Within an hour, police escort four men out of the park, and later make three arrests including Jason Gardner, 25, a man found at Hudson Street and East Broadway who police say had an arrest warrant in Paramus for shoplifting.

Police said Gardner told them he was staying at the shelter

According to Mordaga, warrant arrests for people who tell police they're staying at the shelter are very common.

Joseph Lisanti, for example, was one of the first arrests made as a result of the collaboration between Hackensack police and the Sheriff's Office, according to Mordaga.

Lisanti was arrested on May 13 after he was spotted behind the bushes of a home. Police allege the caught Lisanti with burglary tools, heroin and jewelry taken from a home in Old Tappan.

Bergen County Sheriff Michael Saudino joined Mordaga for part of the tour. He said Mordaga asked for assistance and he was willing to collaborate.

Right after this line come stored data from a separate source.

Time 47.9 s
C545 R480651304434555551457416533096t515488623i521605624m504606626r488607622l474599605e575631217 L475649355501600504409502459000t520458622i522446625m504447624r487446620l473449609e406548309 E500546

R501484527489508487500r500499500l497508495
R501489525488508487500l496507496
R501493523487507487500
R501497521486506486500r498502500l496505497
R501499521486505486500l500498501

"I saw the need for it," said Saudino, standing on the waterfront walkway behind Costco where many tree branches and shrubs were cut away from the hurricane fence. "Mike and I rode around, as we are doing right now, and saw certain things in the city. And I know Hackensack is trying very hard to clean up their city. And we're just doing our part."

Mordaga said the Bergen County Prosecutor's Office along with Little Ferry and South Hackensack are working jointly on the quality of life initiative.

Seeking shelter

Later, at an abandoned home at the corner of Hudson and Kansas streets, police are joined by the Hackensack Fire Department to secure the boarded property.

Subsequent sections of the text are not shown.